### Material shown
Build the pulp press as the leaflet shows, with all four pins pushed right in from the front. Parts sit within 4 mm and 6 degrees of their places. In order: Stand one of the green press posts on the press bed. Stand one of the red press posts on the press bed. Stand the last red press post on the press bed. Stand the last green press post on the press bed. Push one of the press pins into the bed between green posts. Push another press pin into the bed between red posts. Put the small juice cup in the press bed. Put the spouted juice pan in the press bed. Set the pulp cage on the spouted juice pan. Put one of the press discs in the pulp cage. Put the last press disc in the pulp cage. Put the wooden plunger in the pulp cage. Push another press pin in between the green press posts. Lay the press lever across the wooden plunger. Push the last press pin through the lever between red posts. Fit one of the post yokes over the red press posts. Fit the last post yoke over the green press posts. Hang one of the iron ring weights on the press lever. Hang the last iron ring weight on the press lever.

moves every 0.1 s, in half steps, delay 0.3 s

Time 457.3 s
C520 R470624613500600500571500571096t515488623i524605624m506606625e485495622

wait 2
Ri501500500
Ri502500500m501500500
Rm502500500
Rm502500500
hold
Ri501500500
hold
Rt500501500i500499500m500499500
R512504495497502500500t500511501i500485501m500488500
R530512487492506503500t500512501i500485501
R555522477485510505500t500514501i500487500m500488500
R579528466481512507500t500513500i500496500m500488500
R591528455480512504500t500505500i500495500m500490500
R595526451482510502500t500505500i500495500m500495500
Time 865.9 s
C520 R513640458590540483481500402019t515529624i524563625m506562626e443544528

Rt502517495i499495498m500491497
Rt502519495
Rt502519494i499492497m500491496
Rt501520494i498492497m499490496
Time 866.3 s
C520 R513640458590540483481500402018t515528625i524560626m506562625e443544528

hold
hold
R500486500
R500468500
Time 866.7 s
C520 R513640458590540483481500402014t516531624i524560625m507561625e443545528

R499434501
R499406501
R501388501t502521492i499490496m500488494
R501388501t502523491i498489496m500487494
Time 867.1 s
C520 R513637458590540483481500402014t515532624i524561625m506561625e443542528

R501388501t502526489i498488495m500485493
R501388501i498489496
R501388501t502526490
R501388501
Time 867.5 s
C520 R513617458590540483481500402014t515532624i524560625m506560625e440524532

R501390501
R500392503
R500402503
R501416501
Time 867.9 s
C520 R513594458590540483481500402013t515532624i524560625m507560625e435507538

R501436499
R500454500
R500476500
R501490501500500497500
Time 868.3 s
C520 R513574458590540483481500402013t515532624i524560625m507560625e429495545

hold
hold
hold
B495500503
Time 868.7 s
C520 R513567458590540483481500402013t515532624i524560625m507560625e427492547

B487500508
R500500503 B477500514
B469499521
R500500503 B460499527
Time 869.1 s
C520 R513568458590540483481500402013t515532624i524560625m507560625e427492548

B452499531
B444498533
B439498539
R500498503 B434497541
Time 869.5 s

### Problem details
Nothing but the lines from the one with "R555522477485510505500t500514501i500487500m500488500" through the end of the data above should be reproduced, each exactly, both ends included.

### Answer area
R555522477485510505500t500514501i500487500m500488500
R579528466481512507500t500513500i500496500m500488500
R591528455480512504500t500505500i500495500m500490500
R595526451482510502500t500505500i500495500m500495500
Time 865.9 s
C520 R513640458590540483481500402019t515529624i524563625m506562626e443544528

Rt502517495i499495498m500491497
Rt502519495
Rt502519494i499492497m500491496
Rt501520494i498492497m499490496
Time 866.3 s
C520 R513640458590540483481500402018t515528625i524560626m506562625e443544528

hold
hold
R500486500
R500468500
Time 866.7 s
C520 R513640458590540483481500402014t516531624i524560625m507561625e443545528

R499434501
R499406501
R501388501t502521492i499490496m500488494
R501388501t502523491i498489496m500487494
Time 867.1 s
C520 R513637458590540483481500402014t515532624i524561625m506561625e443542528

R501388501t502526489i498488495m500485493
R501388501i498489496
R501388501t502526490
R501388501
Time 867.5 s
C520 R513617458590540483481500402014t515532624i524560625m506560625e440524532

R501390501
R500392503
R500402503
R501416501
Time 867.9 s
C520 R513594458590540483481500402013t515532624i524560625m507560625e435507538

R501436499
R500454500
R500476500
R501490501500500497500
Time 868.3 s
C520 R513574458590540483481500402013t515532624i524560625m507560625e429495545

hold
hold
hold
B495500503
Time 868.7 s
C520 R513567458590540483481500402013t515532624i524560625m507560625e427492547

B487500508
R500500503 B477500514
B469499521
R500500503 B460499527
Time 869.1 s
C520 R513568458590540483481500402013t515532624i524560625m507560625e427492548

B452499531
B444498533
B439498539
R500498503 B434497541
Time 869.5 s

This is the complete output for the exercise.